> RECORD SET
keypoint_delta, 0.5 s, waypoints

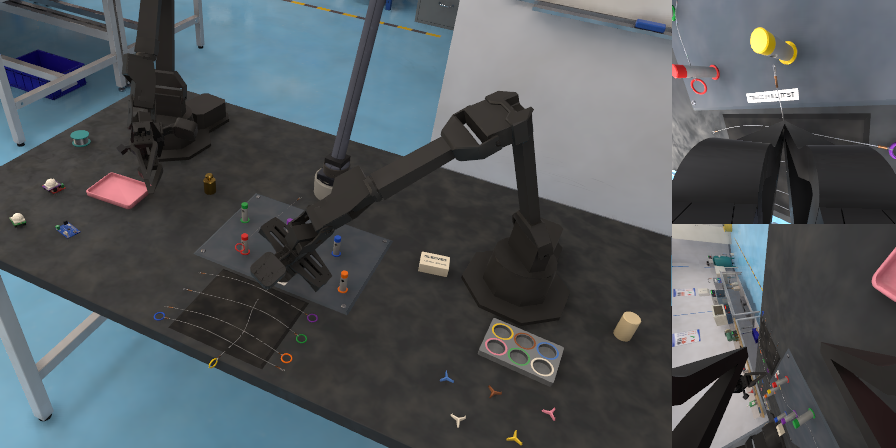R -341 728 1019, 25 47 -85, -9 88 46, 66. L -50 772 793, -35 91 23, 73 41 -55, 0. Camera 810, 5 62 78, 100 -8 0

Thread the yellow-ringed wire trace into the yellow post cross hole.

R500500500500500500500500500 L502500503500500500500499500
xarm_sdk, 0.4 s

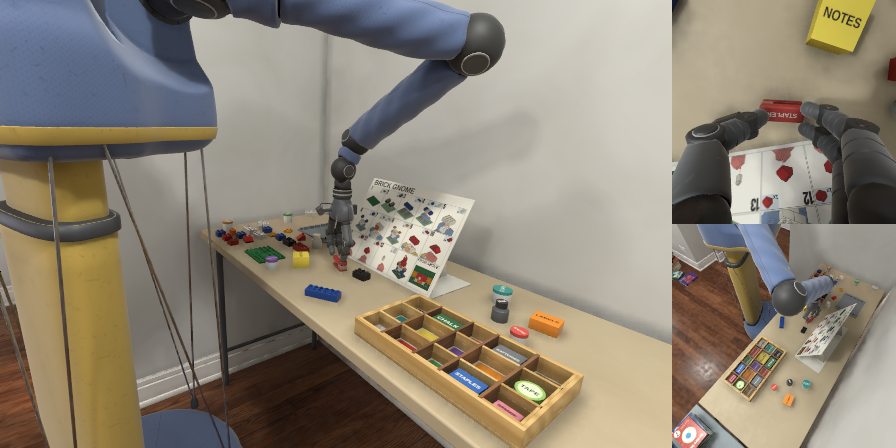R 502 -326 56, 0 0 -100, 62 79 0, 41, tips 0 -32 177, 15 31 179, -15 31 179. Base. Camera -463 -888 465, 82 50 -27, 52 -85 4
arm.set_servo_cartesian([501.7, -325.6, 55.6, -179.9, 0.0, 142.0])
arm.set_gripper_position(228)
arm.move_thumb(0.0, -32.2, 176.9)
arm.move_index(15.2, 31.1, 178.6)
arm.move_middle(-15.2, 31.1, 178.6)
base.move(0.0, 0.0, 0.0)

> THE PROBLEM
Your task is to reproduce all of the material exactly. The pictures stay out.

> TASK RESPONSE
keypoint_delta, 0.5 s, waypoints

R -341 728 1019, 25 47 -85, -9 88 46, 66. L -50 772 793, -35 91 23, 73 41 -55, 0. Camera 810, 5 62 78, 100 -8 0

Thread the yellow-ringed wire trace into the yellow post cross hole.

R500500500500500500500500500 L502500503500500500500499500
xarm_sdk, 0.4 s

R 502 -326 56, 0 0 -100, 62 79 0, 41, tips 0 -32 177, 15 31 179, -15 31 179. Base. Camera -463 -888 465, 82 50 -27, 52 -85 4
arm.set_servo_cartesian([501.7, -325.6, 55.6, -179.9, 0.0, 142.0])
arm.set_gripper_position(228)
arm.move_thumb(0.0, -32.2, 176.9)
arm.move_index(15.2, 31.1, 178.6)
arm.move_middle(-15.2, 31.1, 178.6)
base.move(0.0, 0.0, 0.0)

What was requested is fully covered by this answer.